With all the actions in place, I started working on a game manager-script.  This needed to start each round, end a round if a player was shot, update the score, and end the game if a max score was reached.  Well, most of this wasn’t new to me, the problem came with the round start and round ending sections.  See, I would need to stop the round, play a count down, and start the next round.  I had no idea how long this count down would be as AJ was recording the voice lines for it.  I also wanted some countdown graphics to show on the screen.  I could hard code all this, but that would be a nightmare to manage.  I didn’t even have audio files in from AJ yet, so whatever I made now would need to be adjusted to match his timings.  In came a solution.  The Unity Animation system.  Initially, I had assumed the animation system was just for animating sprites or 3D rigged models.  Turns out you can do a bit more with it.  You can use it to animate or move anything within the unity scene.  Move the camera around for a cool effect, turn on and off game objects, and even trigger functions in scripts you made.  That last one takes a bit of finessing though.  See, I normally like to separate things into different objects in the Unity Scene.  So while the animator was on one child of the player character, the scripts I wanted to trigger were on other children.  And by default, the animator can only trigger functions of scripts of the same child it’s attached to.  But by using a series of pointers and relay events I was able to work around this.  

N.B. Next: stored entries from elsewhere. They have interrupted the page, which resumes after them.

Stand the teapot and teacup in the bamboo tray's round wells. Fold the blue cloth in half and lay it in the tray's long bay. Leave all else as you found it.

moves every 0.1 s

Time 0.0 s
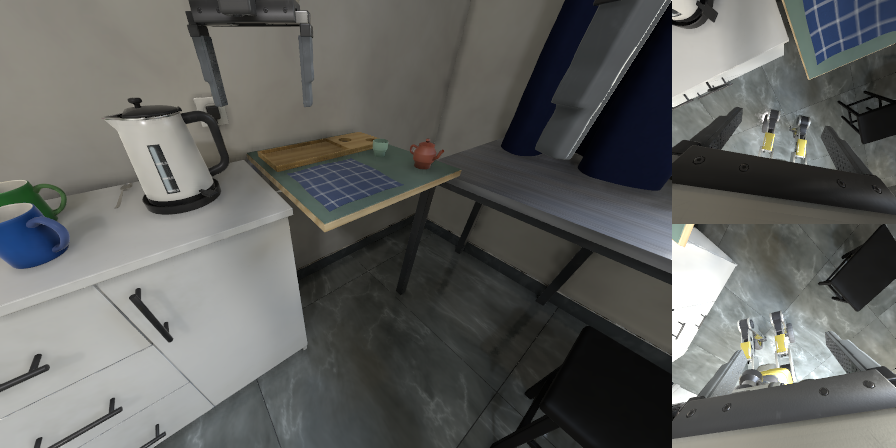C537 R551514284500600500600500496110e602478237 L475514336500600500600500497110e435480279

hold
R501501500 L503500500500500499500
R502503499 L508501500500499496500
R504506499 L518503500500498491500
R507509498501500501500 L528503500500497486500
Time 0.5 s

Even with all this, the animation system was not easy to work with.  First, Unity doesn’t really allow you to make an animation separately from the object that’s being animated.  This also means you can’t reuse animations for different objects as well.  Also, I ran into a bug numerous times where I would have to make a given animation's keyframes twice for it to actually save.  And lastly, the animator, the state machine that lets you blend/transition between individual animations, wasn’t always clear as to what animator you were looking at.  Well, I may be coming down hard on the system; my challenges were probably a mixture of two things.  Firstly I had never really used the unity animation system like this before.  So I was learning everything as I went.  Secondly, the Unity animation system seems to be optimized for animating individual or singly continued objects, like a 3D model, or a 2D character sprite.  Not for triggering a series of programming events, or game-wide transitions.  Which is what I was trying to do.  In the end, I got it working though, and it added to the polish of the game.  

Putting It all Together 

It was at this time that many of the art and audio assets started to come in.  First AJ’s voice lines came in, he had even managed to do multiple takes of each voice line, just to see which one we liked.  His stuff wasn’t too hard to implement, Unity already has a pretty robust system of audio tools as it is.  I was even able to set up a system that could randomize which audio take it went with whenever it was triggered.   This way we could add some variety to the announcer or use multiple victory lines for each player character.  Going back through all the animations and adding these audio clips took time, but was not particularly difficult. Next up Kendrick delivered two music tracks for the game.  One for the main menu, and one for the game.  Using the previously mentioned animation system I was able to make a music manager that could fade in and out of any given soundtrack on cue.  I even set it up to automatically trigger when a unity scene was changed.  This way combined with a fade to black scene transition added to the polish of the game.  Neither are features any player would notice immediately, but they would certainly notice if those features weren’t there.  After this Jules delivered the background art he had been toiling away at.  I was able to plug this into a skybox material to have it always fill the screen regardless of the screen size.  Last but definitely not least Yasmine sent me the character sprites and their animations.  Unfortunately, we ran into a few problems here.  See, unity is very particular about how it handles 2D animation.  Normally the way you would do it is with a sprite sheet and using the Unity Animation system.  I was given a series of still images for each character and GIFs for each animation.  Unity doesn’t like GIFs.  The base unity doesn’t support them.  Sure it will show the first image of a gif, but it won’t play the gif.  This was a problem.  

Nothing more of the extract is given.